This “new” digital art market offers a host of benefits according to its fans: democratisation, since anyone can access it via a screen; secure ownership recorded on the blockchain; more transparency; speedier payment to the artists as well as royalties paid on resale. Digital art allows direct contact with buyers, so bypassing the traditional gatekeepers. Conservationists also point out that digital art isn’t crated, shipped and so on, so saving the planet—although that is rather cancelled out by the current cost of mining currencies and minting NFTs.
So is all this creating a new and different market, or will the digital market end up looking more and more like the traditional art world?
I would argue that a parallel but similar world will emerge, mimicking the traditional art world. The desire to display and promote digital art beyond the private pleasures of a screen is already happening: exhibitions are springing up in New York, Cologne and even Beijing. But that is not all. While the traditional gatekeepers may be bypassed, choices still need to be made about the tsunami of art on offer: a busy collector will rarely have the time to trawl through all the offerings. Curatorial services are being set up with curators offering their services. Soon enough there will be a need for the infrastructure necessary for running a collection, even in a wallet: someone to make payments, others to keep track of works and loan requests, lawyers to write contracts. Sound familiar?

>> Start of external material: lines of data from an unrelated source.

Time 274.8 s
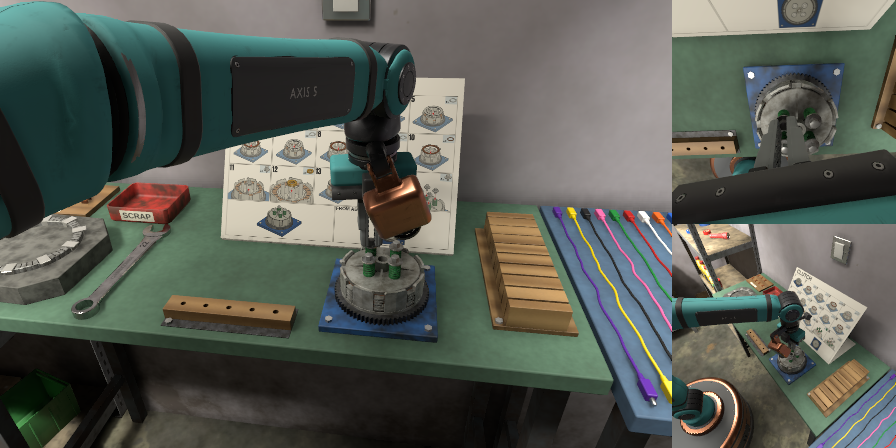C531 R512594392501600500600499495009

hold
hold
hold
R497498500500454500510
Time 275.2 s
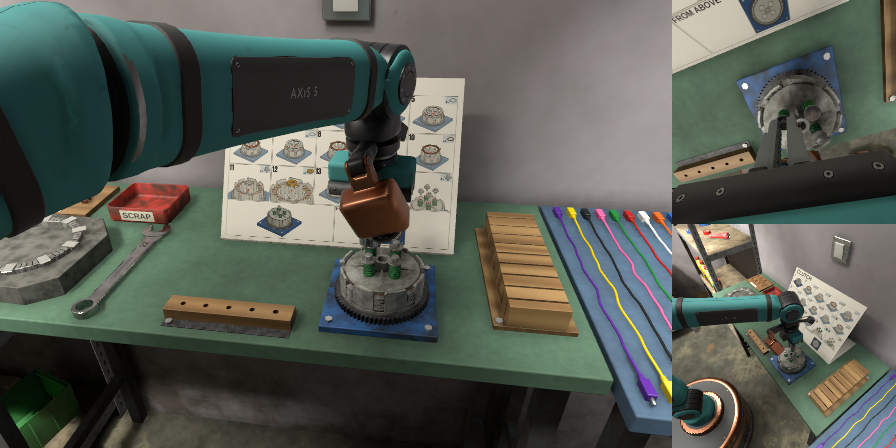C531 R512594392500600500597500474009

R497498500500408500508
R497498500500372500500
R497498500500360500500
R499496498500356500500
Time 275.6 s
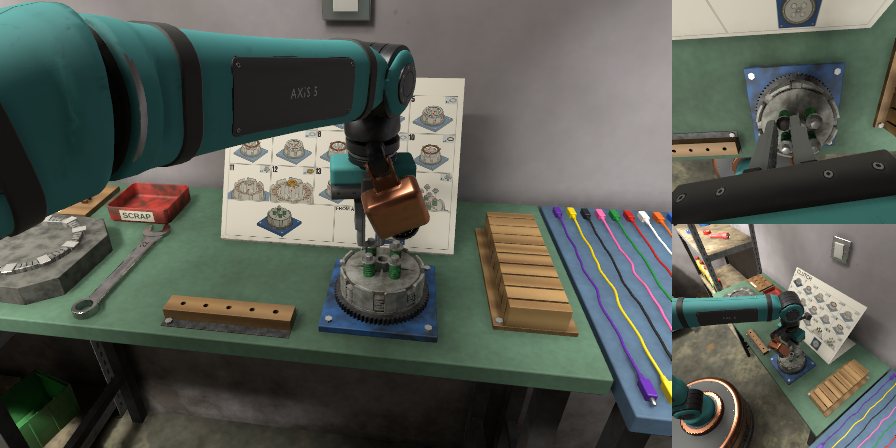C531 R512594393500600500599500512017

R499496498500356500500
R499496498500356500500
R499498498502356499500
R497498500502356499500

Unfortunately, this new digital world is also seeing the arrival of the darker side of the traditional art world. Online copyright infringement cases in the digital world are already rife, along with theft and fraud, mirroring real world issues such as the cases against Richard Prince and Jeff Koons (who just lost an appeal in Paris). And stealing digital art—and minting and selling an NFTs for it—is unhappily far easier than setting up a brazen art heist in the real world.
Then there are issues around market control. We know that the Nahmad and Mugrabi families of traders have huge influence over the physical Picasso and Warhol markets, with their massive holdings and ability to support prices.
So what about Vignesh Sundaresan—aka MetaKovan—who bought the Beeple? He had already acquired the complete set of Beeple’s Everydays: the 2020 Collection, so cornering some of that market. And Sundaresan and his partner Anand Venkateswaran—aka Twobadour—are now selling tokens in their NFT fund, MetaPurse. Half of the tokens are owned by Sundaresan and his partner, 25% are “available for sale” to the general public and 2% belong to Beeple. And yes, you’ve guessed it, this is fractional ownership—just like in the physical world. Plus ça change….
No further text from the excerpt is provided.